Well, another example of where I personally believe the President overstepped his bounds is in the torture "debate." So clearly the President beleives that there is more than just wiretapping where he can go above the law and havig ng said that, I'm willinto invite Ezra's original definition as the more likely of the two.

Posted by: Adrock | Dec 22, 2005 9:58:14 AM


Congress certainly has some powers. They could, for examle, refuse to fund the NSA which would bring this to a screeching halt. There really are not that many areas where Congress has passed laws relating to conduct of a war that I can think of. It is a fairly limited situation, and in most cases Presidential authority is clear.

Certainly the fact that the 'war on terror' will be both long term and heavily engaged on a domestic front means that there is cause for concern about assertion of war time powers in general over this conflict. There is also the counter that American lives are at stake, and ultimately it is the President's duty to protect them. It probably does require a balance in some ways.


Certainly there are good arguements that the President has overstepped his bounds on the surveillance issue and the torture issue. I don't think it is fair to characterize this as saying the President holds the position that there are no checks on his authority.
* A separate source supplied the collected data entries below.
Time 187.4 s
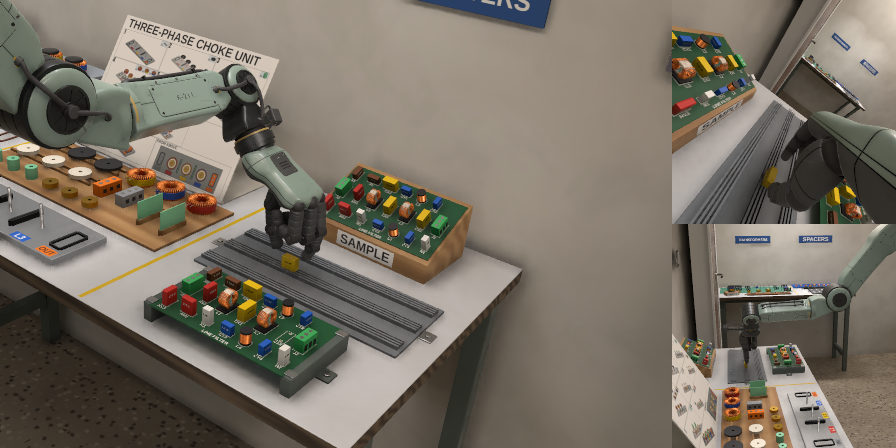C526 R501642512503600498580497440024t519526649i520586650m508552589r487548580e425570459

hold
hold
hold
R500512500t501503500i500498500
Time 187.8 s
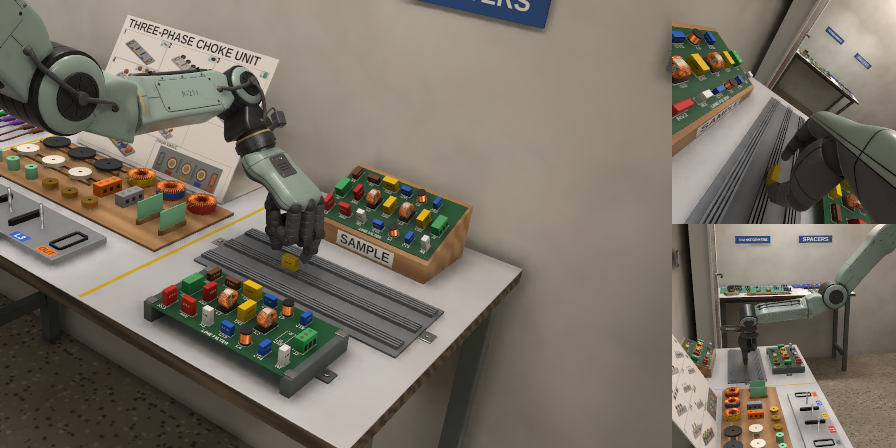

He may believe this I suppose, but we don't have enough evidence to make that conclusion.

I would also say that while an arguement that is based upon the proposition that Bush is an evil and power hungry man may well please those who already feel that way, it is unlikely to convince anyone who doesn't believe that (a substantial number of voters) and when you make that your first premise, any other more palatable arguements you have are likely to be ignored.
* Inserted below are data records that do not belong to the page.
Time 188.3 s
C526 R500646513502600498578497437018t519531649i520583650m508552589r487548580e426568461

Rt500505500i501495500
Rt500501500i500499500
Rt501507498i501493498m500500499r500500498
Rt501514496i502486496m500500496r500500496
Posted by: Dave Justus | Dec 22, 2005 12:41:46 PM

Geeze, Dave. "Ginger" is a foreigner and really has no dog in this fight. Also, Ginger is from what is now becoming a totalitarian state. No question. All handguns and most all other weapons are illegal to simply possess in one's home. Next, when the weapons are gone, they do this....


Posted by: Fred Jones | Dec 22, 2005 1:10:00 PM


Ginger is a thinking being and thus able to comment on things that are not necessarily directly relevant to one's personal expirience. Whether or not Ginger lives in a totalitarian state is irrellevant.

However, since you feel strongly that those who have no dog in a fight shouldn't comment I expect we will not see any more comments from you about gay marriage until you have announced that you are a homosexual. I for one will welcome the quiet.

Posted by: Dave Justus | Dec 22, 2005 2:06:04 PM

Didn't you get the memo, Dave, that this subject is off limits? According to all the liberals, you must be a latent homo for even mentioning this.

Here's the position, Dave, just so we are clear:

You can be just as much of a fruitcake, Davey, as you please and it wouldn't affect me very much at all. However,it affects everyone when a tiny minority attempts to change the very foundation of our society, and that's the only issue that I really care about.

Other than that, go for it, Susan!!!

Posted by: Fred Jones | Dec 22, 2005 2:56:00 PM

Ginger is an American citizen who happens to be living in Britain. I have plenty of dogs in this fight.

"However,it affects everyone when a tiny minority attempts to change the very foundation of our society, and that's the only issue that I really care about."

Yeah, Cheney and his pals piss me off, too.

Posted by: Ginger Yellow | Dec 23, 2005 6:33:27 AM

Yeah, Cheney and his pals piss me off, too.

Then you understand the feeling. Only the issues are different. I affirm your right to feel this way. It's a free country. I also expect you to uphold my right to feel this way on my issues. You don't have to agree with me. Just understand that I have that right.